Im Homeoffice geht das nur, wenn die Führungskraft bereit dazu ist, sich künftig häufiger mit den Themen der Mitarbeiter zu beschäftigen. Dessen sind sich auch 87 Prozent der Befragten sicher.  Wem es dann noch gelingt, die richtige Balance zwischen fachlichen und persönlichen Anliegen zu finden, dem dürfte ein großer Vertrauensbonus seitens des Mitarbeiters sicher sein. Aber der Tag hat nur 24 Stunden und die kann eine Führungskraft beim besten Willen nicht nur mit der Mitarbeiterkommunikation verbringen. Da hilft nur, seinen Beschäftigten zu vertrauen und ihnen mehr Verantwortung zu übertragen als bisher. Denn nur dann sind sie in der Lage, eigenständig Entscheidungen zu treffen bzw. sich mit den Konsequenzen auseinanderzusetzen. Für viele Führungskräfte liegt genau hier der kritische Punkt.

Knapp 80 Prozent der Führungskräfte goutieren Homeoffice

Einerseits laden die neuen dezentralen Arbeitsstrukturen dazu ein, Mitarbeitern mehr Spielräume zu geben, um selbst zu entscheiden und entsprechende Ergebnisse herbeizuführen. Andererseits haben viele Bosse noch Probleme, sich wirklich auf diese neue Arbeitsweise einzulassen. Dreiviertel aller befragten Führungskräfte aus der Hays-Studie waren auch entsprechend überrascht, wie gut ihre Mitarbeiter in der Lage sind, selbständig und ohne permanente Kontrolle ihre Arbeit erledigen können.

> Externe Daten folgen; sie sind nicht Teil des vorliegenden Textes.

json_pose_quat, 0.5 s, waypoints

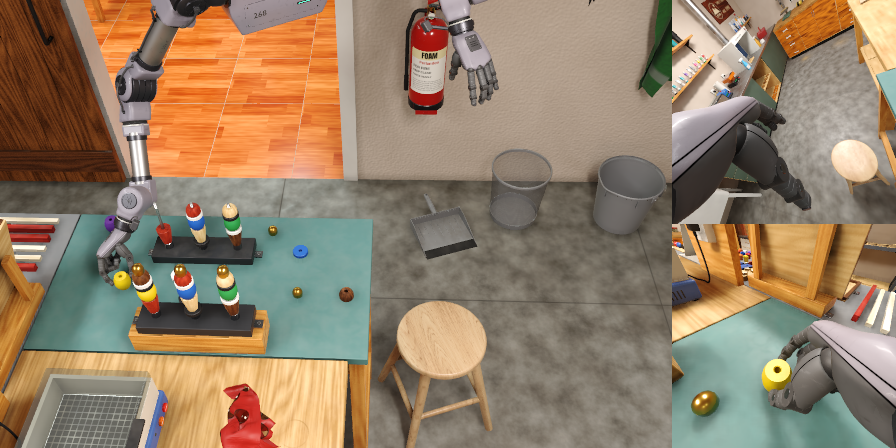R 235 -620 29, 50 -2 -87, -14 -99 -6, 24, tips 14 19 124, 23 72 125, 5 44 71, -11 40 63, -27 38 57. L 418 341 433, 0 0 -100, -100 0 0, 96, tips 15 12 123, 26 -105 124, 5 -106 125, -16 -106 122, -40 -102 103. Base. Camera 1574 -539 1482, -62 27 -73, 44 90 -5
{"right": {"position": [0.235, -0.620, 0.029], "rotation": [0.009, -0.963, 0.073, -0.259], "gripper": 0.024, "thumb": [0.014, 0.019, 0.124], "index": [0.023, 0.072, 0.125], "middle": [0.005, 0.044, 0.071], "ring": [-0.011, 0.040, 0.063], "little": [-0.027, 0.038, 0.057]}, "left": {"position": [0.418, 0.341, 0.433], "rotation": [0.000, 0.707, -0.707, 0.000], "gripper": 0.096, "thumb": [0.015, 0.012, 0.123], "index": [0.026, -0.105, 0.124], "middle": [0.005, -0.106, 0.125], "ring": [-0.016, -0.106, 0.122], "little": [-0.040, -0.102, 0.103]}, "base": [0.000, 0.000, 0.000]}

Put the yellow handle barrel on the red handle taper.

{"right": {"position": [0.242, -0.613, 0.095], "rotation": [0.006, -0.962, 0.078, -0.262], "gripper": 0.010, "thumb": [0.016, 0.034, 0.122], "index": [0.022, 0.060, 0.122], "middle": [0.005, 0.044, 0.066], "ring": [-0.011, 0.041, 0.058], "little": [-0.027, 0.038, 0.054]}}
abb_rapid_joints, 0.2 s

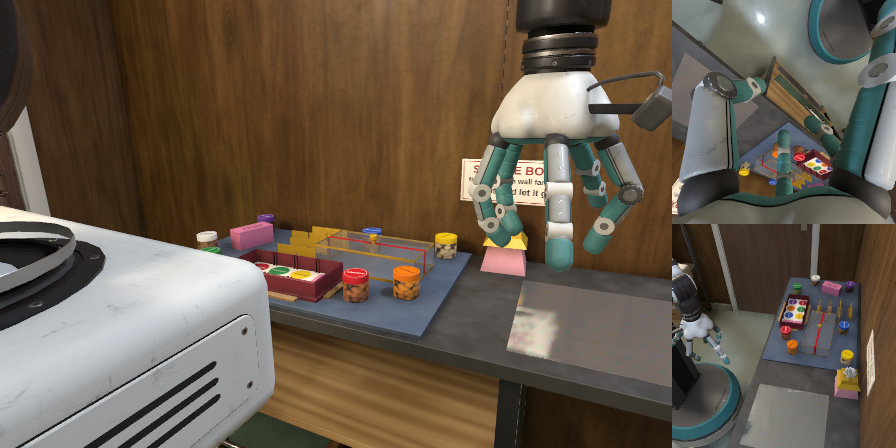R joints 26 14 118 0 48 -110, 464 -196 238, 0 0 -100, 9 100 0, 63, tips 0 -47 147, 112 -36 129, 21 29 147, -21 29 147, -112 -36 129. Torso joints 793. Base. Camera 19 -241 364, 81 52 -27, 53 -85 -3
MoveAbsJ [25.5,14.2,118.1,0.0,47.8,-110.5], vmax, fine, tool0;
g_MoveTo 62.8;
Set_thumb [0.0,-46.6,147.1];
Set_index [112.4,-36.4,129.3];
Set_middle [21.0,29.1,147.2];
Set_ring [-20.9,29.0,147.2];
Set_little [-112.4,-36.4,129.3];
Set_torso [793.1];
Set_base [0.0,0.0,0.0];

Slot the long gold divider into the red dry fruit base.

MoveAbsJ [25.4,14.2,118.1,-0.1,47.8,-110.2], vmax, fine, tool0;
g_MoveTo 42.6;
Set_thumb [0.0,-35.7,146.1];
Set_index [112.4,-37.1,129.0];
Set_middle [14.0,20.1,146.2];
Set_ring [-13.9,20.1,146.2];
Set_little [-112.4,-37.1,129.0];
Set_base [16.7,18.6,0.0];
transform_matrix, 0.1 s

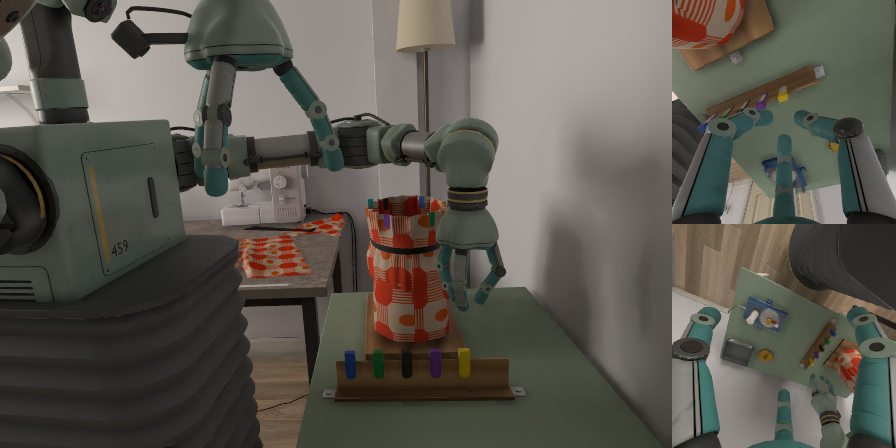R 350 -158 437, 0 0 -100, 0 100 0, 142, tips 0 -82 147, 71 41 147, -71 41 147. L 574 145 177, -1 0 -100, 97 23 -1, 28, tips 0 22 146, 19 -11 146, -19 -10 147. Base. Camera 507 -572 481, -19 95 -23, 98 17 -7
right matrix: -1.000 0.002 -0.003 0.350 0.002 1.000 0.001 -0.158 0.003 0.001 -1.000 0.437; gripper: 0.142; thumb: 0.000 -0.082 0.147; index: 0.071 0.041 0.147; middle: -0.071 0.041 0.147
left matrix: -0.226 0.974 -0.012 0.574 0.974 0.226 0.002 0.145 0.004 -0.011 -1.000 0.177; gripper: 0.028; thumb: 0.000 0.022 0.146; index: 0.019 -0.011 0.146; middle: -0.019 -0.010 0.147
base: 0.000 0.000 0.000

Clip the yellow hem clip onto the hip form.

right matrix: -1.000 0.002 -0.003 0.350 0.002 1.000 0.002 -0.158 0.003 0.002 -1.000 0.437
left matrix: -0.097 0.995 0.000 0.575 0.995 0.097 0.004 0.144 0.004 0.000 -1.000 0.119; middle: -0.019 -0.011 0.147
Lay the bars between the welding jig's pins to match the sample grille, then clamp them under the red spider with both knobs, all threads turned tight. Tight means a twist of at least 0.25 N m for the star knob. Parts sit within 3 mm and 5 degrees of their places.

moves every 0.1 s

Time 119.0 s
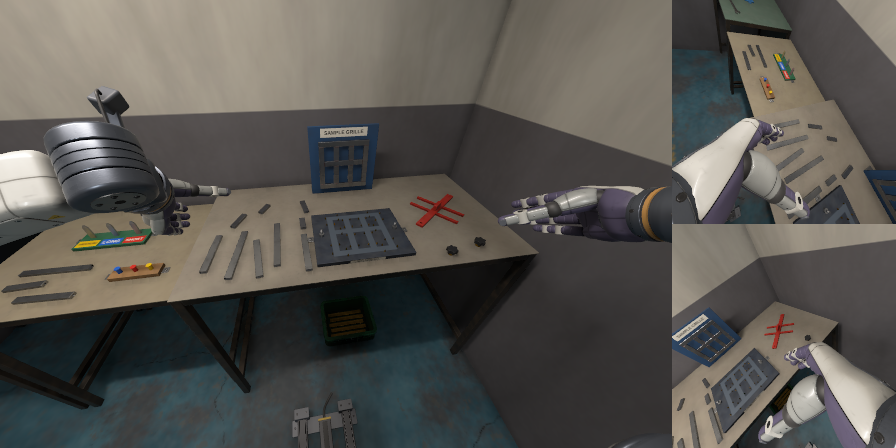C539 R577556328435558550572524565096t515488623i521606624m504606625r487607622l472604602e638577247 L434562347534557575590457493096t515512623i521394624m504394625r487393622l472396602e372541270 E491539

Herausforderungen für Führungskräfte
Herausforderungen für Führungskräfte. Quelle: Hays Studie "ANPASSUNG AN EINE NEUE NORMALITÄT".

Konkret heißt das, 79 Prozent der Führungskräfte haben es positiv goutiert, wie gut das Arbeiten vom heimischen Schreibtisch funktioniert. Mehr noch: viele von ihnen haben sogar deutlich mehr geleistet, als es von ihnen erwartet wurde. Interessanterweise urteilten bei der Einschätzung zur Selbständigkeit der Mitarbeiter besonders die Frauen in Leitungspositionen, dass die Mitarbeiter mehr geleistet hatten und eigenständiger seien.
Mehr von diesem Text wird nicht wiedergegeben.